Après The Act of Killing (2013), qui mettait en scène des bourreaux se mettant en scène au travers de récits ostentatoires héroïsant leurs méfaits, Joshua Oppenheimer se replonge dans le génocide indonésien des années 60, cette fois-ci sous l’angle des victimes, et de leur confrontation avec les meurtriers, pour la plupart encore à la tête du pays. The Look of Silence s’inscrit dans les pas d’Adi, un jeune homme venu au monde juste après les massacres pour remplacer la perte d’un grand frère torturé puis exécuté. En ce sens, Adi est un fruit du génocide – de cette profonde béance est née une volonté inflexible, celle de lever le voile sur le passé traumatique d'un pays muré dans le silence et la peur, au mépris de sa propre sécurité. Aussi, The Look of Silence est-il constamment sur la corde raide, sous le joug d’une menace lourde et plurielle – un film en danger, où le protagoniste, mais aussi toute l’équipe de tournage, a pris un risque pour concevoir chaque image.
L’architecture du projet se révèle assez linéaire et transparente, fondée sur une succession d’allers-retours entre le « camp » des victimes (Adi et sa famille, quelques voisins du quartier), et celui des bourreaux, puis de leurs familles. Ce cloisonnement affirmé par l’agencement signifiant des séquences se trouve réitéré à l’échelle des cadrages eux-mêmes. En effet, lors des conversations avec les meurtriers, le cinéaste a recours au motif privilégié du champ/contrechamp, postulant dès lors une impossible réunification, chacun étant à jamais séparé par les tracés du cadre. En ce sens, The Look of Silence constitue une sorte de « western documentaire », empruntant au genre son motif le plus archaïque : le duel.
Ce systématisme dans la manière de conduire les entretiens n’est pas sans poser problème : la parole d’Adi, chargée de dévoiler la vérité, laisse toujours place à ce silence profond et intenable, accusateur même, censé pousser les bourreaux dans leur dernier retranchement, mais se heurtant à chaque nouvelle tentative sur un bloc d’impassibilité.

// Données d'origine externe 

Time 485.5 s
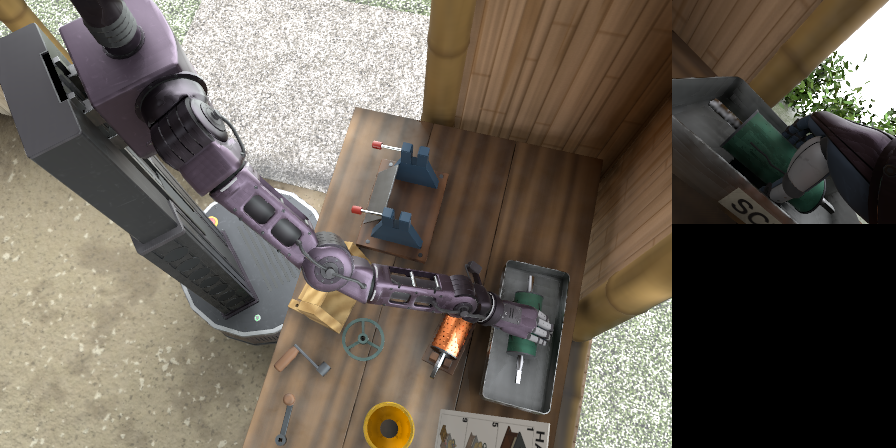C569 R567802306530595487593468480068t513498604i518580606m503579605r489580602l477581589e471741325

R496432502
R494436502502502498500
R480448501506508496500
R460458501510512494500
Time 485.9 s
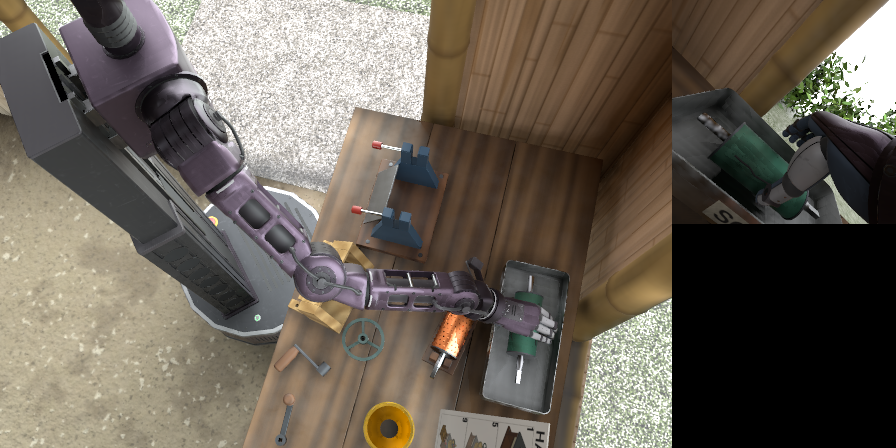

Ces confrontations de regards entre le bourreau et la victime indirecte, pour saisissantes qu’elles soient (la caméra d’Oppenheimer scrutant le visage des « monstres », à l’affût d’une expression qui trahirait leur humanité), participent d’une logique performative assez éloigné de la pudeur que nécessite un tel sujet. Étouffantes, mais surtout sentencieuses, elles traduisent cette volonté manifeste de créer de la durée pour faire éclater les attitudes et les masques outrés derrière lesquels se réfugient les responsables des massacres. De fait, la caméra de The Look of Silence n’est pas tant témoin qu’actrice de la situation – elle est cet œil qui fixe et pointe sa cible pour la pousser à réagir. Une telle stratégie serait abjecte s’il ne s’agissait pas de faire plier le sujet filmé pour, in fine, chercher à lui rendre son humanité. Ce volontarisme de la mise en scène, que d’aucuns pourront juger complaisant, contamine également le reste du métrage, sans pour autant perdre en limpidité d’intention. Ainsi, quand Oppenheimer filme en gros plan le père infirme d’Adi, il faut avant tout identifier cette démarche, par-delà le caractère très cru de la monstration, comme une tentative de traquer sur un corps, un visage, les stigmates de ce trauma historique qui hante encore les Indonésiens.
Alors certes, The Look of Silence navigue en eaux troubles, parfois rattrapé par les moyens sensationnalistes auxquels il a recours pour traiter son sujet. Il n’est finalement jamais plus juste et bouleversant que dans ses formes les plus dépouillées, lorsque l’auteur laisse soin à son interlocuteur de lire entre les lignes. Un plan sur un fleuve paisible, et tous les cadavres qui y furent jetés près de cinquante ans auparavant semblent remonter à la surface ; un autre sur une charpente couverte de toiles d’araignées, et ce sont tous les cris de souffrance et de désespoir qu’elle abrita jadis qui retentissent dans l’esprit d’un spectateur hagard.